The sorption behaviour of pharmaceuticals on the sediments was found to depend on the amount of organic carbon with corresponding sorption coefficients being higher for sediment with higher organic content. Diclofenac showed the highest sorption coefficient whereas sulfamethoxazole showed the lowest sorption capacity and is therefore likely to be highly mobile in the aquatic environment. Degradation of selected pharmaceuticals in the lake sediments followed first-order, zero-order and zero-bicameral order kinetics.

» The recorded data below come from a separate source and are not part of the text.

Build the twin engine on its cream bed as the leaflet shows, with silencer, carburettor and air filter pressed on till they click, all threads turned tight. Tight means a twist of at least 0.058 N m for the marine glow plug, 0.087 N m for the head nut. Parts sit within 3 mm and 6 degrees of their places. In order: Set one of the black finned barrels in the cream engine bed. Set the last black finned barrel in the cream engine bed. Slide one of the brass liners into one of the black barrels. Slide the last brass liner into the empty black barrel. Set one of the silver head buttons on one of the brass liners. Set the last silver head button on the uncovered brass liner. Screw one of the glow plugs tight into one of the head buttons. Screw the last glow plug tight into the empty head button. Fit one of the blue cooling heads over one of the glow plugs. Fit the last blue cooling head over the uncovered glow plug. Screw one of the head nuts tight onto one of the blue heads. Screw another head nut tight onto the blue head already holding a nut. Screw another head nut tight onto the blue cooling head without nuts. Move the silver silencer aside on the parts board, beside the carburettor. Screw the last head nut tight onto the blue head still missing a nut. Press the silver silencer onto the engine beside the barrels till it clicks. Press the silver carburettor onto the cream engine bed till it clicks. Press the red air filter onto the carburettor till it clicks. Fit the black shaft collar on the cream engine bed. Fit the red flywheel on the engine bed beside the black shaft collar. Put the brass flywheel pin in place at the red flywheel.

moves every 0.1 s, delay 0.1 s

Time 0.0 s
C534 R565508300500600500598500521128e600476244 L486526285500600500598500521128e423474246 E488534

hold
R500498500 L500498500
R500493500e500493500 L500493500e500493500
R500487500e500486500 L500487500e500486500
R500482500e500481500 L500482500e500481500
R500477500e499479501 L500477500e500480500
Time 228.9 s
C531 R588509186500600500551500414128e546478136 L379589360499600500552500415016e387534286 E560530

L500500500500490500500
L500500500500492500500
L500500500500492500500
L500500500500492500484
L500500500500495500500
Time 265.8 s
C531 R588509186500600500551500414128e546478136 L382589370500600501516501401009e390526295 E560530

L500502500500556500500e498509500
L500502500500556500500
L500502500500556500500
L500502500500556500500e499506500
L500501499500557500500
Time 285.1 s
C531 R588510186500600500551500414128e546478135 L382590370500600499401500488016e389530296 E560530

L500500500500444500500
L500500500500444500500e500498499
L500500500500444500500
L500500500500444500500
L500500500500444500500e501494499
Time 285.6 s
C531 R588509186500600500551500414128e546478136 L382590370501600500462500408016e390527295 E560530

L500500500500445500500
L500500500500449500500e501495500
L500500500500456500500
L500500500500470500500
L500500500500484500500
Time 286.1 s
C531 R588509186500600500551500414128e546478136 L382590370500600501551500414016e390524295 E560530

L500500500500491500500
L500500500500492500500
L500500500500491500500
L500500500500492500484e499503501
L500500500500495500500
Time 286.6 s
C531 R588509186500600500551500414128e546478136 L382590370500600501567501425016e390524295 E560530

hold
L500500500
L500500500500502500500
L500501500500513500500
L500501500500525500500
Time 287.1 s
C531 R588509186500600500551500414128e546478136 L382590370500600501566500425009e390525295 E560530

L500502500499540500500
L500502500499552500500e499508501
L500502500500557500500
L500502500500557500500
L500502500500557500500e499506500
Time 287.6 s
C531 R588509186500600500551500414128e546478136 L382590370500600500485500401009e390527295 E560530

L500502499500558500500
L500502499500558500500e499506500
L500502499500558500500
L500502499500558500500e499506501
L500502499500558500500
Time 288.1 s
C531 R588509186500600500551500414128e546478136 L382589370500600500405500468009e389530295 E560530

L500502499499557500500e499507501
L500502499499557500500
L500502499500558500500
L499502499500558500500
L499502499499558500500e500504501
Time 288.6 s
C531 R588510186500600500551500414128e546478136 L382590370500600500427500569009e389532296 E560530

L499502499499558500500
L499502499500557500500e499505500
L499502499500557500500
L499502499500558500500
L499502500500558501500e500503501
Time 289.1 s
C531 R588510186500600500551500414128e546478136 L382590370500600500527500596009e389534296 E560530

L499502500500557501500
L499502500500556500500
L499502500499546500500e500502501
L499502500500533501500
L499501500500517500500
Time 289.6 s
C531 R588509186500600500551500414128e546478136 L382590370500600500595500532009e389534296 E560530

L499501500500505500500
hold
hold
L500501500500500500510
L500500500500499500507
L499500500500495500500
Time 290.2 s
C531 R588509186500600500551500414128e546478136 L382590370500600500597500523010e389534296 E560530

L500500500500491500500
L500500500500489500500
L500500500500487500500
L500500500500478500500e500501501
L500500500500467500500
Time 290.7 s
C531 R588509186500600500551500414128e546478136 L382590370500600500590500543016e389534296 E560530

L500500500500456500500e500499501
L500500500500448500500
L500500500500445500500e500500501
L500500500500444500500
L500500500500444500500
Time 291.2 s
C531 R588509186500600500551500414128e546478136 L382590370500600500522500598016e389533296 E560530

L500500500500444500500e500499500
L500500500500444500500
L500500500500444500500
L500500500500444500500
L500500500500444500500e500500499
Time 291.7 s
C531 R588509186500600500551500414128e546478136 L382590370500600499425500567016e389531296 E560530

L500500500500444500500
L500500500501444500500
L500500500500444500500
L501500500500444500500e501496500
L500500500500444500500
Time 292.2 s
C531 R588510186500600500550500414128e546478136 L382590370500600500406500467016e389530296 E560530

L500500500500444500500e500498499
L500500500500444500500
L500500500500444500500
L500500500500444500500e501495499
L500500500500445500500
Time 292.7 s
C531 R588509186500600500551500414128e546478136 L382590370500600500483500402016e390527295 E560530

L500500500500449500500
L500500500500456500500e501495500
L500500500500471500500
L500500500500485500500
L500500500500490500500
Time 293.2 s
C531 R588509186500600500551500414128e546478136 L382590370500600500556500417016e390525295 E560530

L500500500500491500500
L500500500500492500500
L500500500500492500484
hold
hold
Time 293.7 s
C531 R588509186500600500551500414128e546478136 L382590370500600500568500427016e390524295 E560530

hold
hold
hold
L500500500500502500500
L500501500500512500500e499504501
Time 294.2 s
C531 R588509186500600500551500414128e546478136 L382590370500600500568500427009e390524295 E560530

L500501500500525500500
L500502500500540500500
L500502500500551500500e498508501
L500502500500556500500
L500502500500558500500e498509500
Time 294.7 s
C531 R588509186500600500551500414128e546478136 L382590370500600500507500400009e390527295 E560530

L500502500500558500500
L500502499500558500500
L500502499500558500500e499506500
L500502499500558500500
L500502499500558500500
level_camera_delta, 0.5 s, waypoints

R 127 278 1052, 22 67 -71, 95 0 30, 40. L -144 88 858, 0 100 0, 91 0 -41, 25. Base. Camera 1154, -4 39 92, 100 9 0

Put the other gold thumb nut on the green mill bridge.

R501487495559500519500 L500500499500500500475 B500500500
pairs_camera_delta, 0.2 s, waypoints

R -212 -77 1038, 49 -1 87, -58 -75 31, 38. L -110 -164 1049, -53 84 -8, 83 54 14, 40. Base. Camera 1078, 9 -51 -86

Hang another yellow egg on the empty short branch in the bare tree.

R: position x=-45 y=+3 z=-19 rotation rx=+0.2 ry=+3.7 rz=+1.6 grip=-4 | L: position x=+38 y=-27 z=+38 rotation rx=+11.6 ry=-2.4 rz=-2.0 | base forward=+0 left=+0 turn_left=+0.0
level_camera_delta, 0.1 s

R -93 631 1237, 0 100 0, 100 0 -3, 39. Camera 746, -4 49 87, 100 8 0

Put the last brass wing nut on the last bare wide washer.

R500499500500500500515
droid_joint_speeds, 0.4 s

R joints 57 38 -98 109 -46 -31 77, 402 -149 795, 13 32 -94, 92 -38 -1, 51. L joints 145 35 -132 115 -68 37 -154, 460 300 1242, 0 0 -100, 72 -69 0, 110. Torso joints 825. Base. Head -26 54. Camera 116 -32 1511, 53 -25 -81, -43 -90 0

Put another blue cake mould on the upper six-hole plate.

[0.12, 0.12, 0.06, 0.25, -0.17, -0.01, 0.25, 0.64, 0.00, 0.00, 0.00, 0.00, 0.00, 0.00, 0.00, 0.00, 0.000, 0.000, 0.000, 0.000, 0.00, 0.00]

Carbamazepine showed the longest half-life in both Nakivubo (91days) and Luzira sediments (61days). Carbamazepine was therefore found to be persistent in Lake Victoria sediments since its half-life exceeds the U.S EPA persistence criterion of more than 60 days. Sulfamethoxazole showed the lowest half-life ranging between 2.31 days for biotic degradation to 5.77 days for abiotic degradation.

The fate of the selected ECPs within Lake Victoria was simulated using a Quantitative Water Air Sediment Interaction (QWASI) model. The model predicted the residence times (years) of sulfamethoxazole, trimethoprim, ciprofloxacin, diclofenac, carbamazepine, triclosan, dibutyl phthalate, bis-(2-ethylhexyl) phthalate, tris-(2-chloroethyl) phosphate and tricresyl Phosphate within the lake system as 2.62x10-4, 3.04x10-4, 2.12x10-4, 5.36x10-4, 4.79x10-3, 2.29x10-3, 3.91x10-4, 1.34x10-3 , 3.15x10-4 and 7.8x10-4 respectively.